- Elizabeth, Lady Brunner in 1953
- Born: 14 April 1904
- Died: 9 January 2003 (aged 98)
- Occupation: actor

= Elizabeth Irving =

British actress

Dorothea Elizabeth Irving, Lady Brunner, OBE, JP (14 April 1904 – 9 January 2003), was a British actress, the daughter of actors H. B. Irving and Dorothea Baird, and the granddaughter of Victorian era stage star Henry Irving. Her older brother was the Hollywood set designer and art director Laurence Irving. Elizabeth Irving was the Chairman of the National Federation of Women's Institutes (W.I.) and in 1955 founded the Keep Britain Tidy Group, acting as President of the Group for 19 years from 1966.

== Life ==
Born at 1 Upper Woburn Place, London, in 1904, Dorothea Elizabeth Irving usually went by her middle name of Elizabeth. She was educated at home, at South Hampstead High School and, when the family moved to Oxford in 1916, at Oxford High School, before moving to Wycombe Abbey School. Irving left school at 16 to study acting in Oxford and London, making her stage debut aged 12 in The Bells, in which her father had a leading role. Her early roles as an adult actress were as Titania in A Midsummer Night's Dream, in Henrik Ibsen's The Pretenders and in George du Maurier's Trilby. She also had a role in A. V. Bramble's silent film version of Charlotte Brontë's Shirley (1922).

She married Sir Felix Brunner, Baronet, (1897–1982), a businessman and the son of Sir John Fowler Brunner, 2nd Bt. and Lucy Marianne Vaughan Morgan, on 8 July 1926. They had five sons. After her marriage Irving gave up acting, and became Lady Brunner in 1929 on the death of her husband's father, the 2nd baronet. She held the office of Justice of the Peace (J.P.) for Oxfordshire in 1946. In 1937 they bought Greys Court in Oxfordshire, and donated the house to the National Trust in 1969 but continued to live there.

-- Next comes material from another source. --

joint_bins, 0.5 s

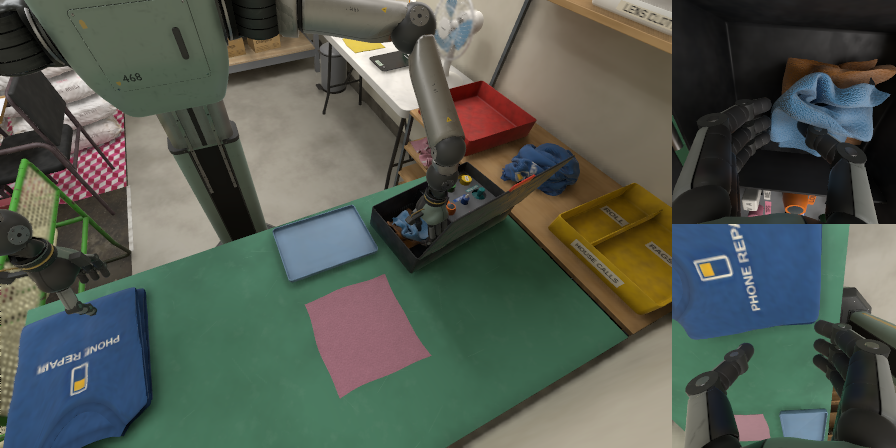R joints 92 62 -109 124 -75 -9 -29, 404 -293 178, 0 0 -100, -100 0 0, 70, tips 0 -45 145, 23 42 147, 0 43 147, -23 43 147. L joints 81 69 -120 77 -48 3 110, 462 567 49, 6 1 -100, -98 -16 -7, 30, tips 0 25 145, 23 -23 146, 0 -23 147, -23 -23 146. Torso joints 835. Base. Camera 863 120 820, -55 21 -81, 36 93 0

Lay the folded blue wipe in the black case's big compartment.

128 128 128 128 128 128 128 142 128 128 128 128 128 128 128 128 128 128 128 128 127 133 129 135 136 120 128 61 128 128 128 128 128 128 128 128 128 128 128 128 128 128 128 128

From 1951 to 1956 she was the Chairman of the National Federation of Women's Institutes (W.I.) and in 1955 founded the Keep Britain Tidy Group. She was President of the group for 19 years from 1966, after which she was its senior vice-president. She was appointed an Officer of the Order of the British Empire (O.B.E.) in 1964 for her work with the Keep Britain Tidy Campaign. She was the Chairman of the Women's Group on Public Welfare for ten years from 1960, and Chairman of the Henley and District Housing Trust. From 1968 to 1971 she was a member of the General Advisory Council of the BBC. The Brunner Buildings at Denman College, the Women's Institute's own Residential Adult Education College near Oxford, are named after her.

Elizabeth Lady Brunner died of heart failure at her home, Greys Court, in Rotherfield Greys, Oxfordshire on 9 January 2003 aged 98.

One of her three surviving sons is Sir Hugo Brunner KCVO JP, Lord Lieutenant of Oxfordshire, England, between 1996 and 2008. He edited her posthumous account of her childhood to the point when she made her stage debut and published it, with a summary of the rest of her life, in 2010 as Child of the Theatre (Perpetua Press, Oxford).